Gage Skidmore from Peoria, AZ, United States of America, CC BY-SA 2.0, https://creativecommons.org/licenses/by-sa/2.0, via Wikimedia Commons

Kamala Harris thought she’d be running away with the race. 

Instead, she’s facing one problem that could sink her. 

And Kamala Harris felt sick when she got this awful message from a firefighter. 

Kamala Harris has a serious problem with working-class voters 

The road to the White House runs through the Rust Belt swing states of Wisconsin, Pennsylvania, and Michigan. 

Former President Donald Trump became the first Republican since the 1980s to carry them in the 2016 Election. 

He was able to flip these “Blue Wall” states on the strength of his performance with working-class voters. 

President Joe Biden won them in 2020 by a narrow margin. 

He spent decades building his phony “Blue-collar Joe” persona. 

Vice President Kamala Harris is a San Francisco Democrat who has never had to compete for the work-classing vote in her political career. 

Democrats have become the party of the coastal elites and have lost touch with working-class voters. 

Former United Steelworkers Local 2227 president Scott Sauritch in West Mifflin, Pennsylvania, went to a Hillary Clinton rally in 2016 in Pittsburgh. 

He was hoping that she would talk about jobs, but she went on a rant about how Trump wasn’t fit to be President. 

Sauritch left wondering what her plan was to help steelworkers. 

He voted for Clinton in 2016, but this year he’s supporting Trump because Democrats are out of touch with working-class voters. 

Trump is extremely popular with the rank-and-file members in his union. 

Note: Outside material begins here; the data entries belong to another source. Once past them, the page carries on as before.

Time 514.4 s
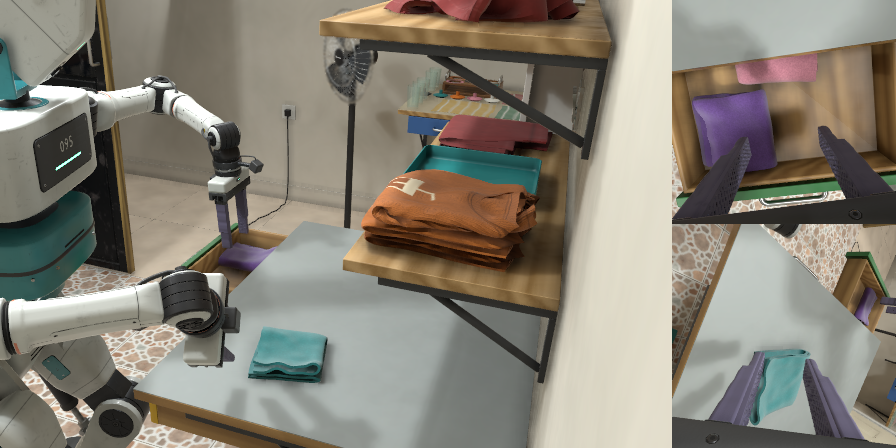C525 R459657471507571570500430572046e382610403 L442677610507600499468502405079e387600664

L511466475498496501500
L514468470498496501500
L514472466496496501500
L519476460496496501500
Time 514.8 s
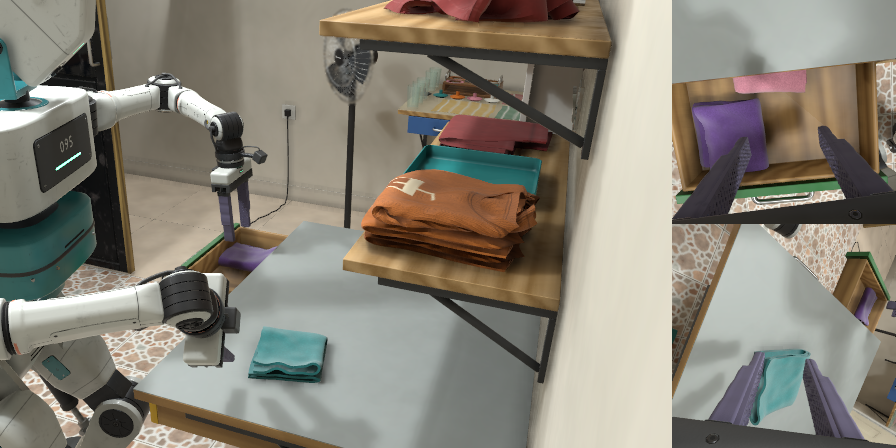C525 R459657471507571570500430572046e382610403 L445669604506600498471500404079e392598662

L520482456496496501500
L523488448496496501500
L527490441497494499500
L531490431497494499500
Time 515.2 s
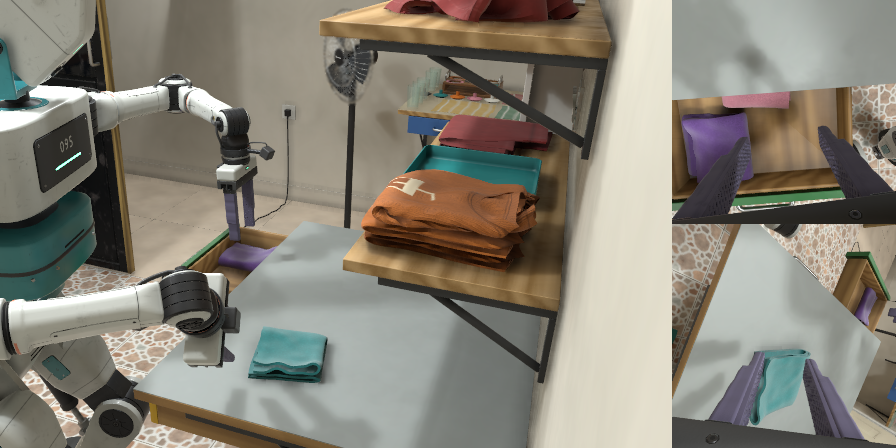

“I don’t care what you see on TV,” Sauritch said. “The grunts in the lunchroom love Trump.”

The steel mills and factories of Western Pennsylvania used to be dominated by Democrats. 

Democrat Presidential candidate Walter Mondale won 10 counties in Western Pennsylvania in his landslide loss to Ronald Reagan in the 1984 Election. 

Clinton only won a single county in Western Pennsylvania in 2016. 

Democrats sold out the working class

A retired firefighter in Berks County, Pennsylvania, named Steve told the New Yorker that he voted for former President Bill Clinton twice. 

“Grandpop was a Democrat, Dad was a Democrat,” Steve explained. “They had a pro-union stance, and that was that. I learned it from them.”

But he started to reconsider his views when the North American Free Trade Agreement (NAFTA), that Clinton signed, was followed by heavy job losses in the Rust Belt. 

“Those places laid off hundreds, sometimes thousands, of people,” Steve said. 

Aaron Joseph, a Pennsylvania union organizer for the International Union of Painters and Allied Trades, said there was disappointment in his union when Biden dropped out of the race.

Biden was born in Scranton, Pennsylvania, and his longtime support for labor appealed to working-class voters in Pennsylvania, according to Joseph. 

Kamala is facing a challenge with these workers. 

“She’s from California – that generally does not play well in western Pennsylvania,” Joseph said. 

State Representative Manuel Guzman (D-PA) who represents Reading, Pennsylvania, said that Kamala’s message of Trump being a threat to democracy doesn’t connect with people who are struggling to make ends meet. 

“We’ve become so focussed as a national party on saving democracy,” Guzman said. “I’m gonna be honest with you—I’ve not heard one person in the city of Reading talk to me about democracy! What they’re telling me is ‘Manny, why is gas so high?’ ‘Why is my rent so high?’ No one is speaking enough to these issues.”

Democrats have become the party of voters in New York and San Francisco.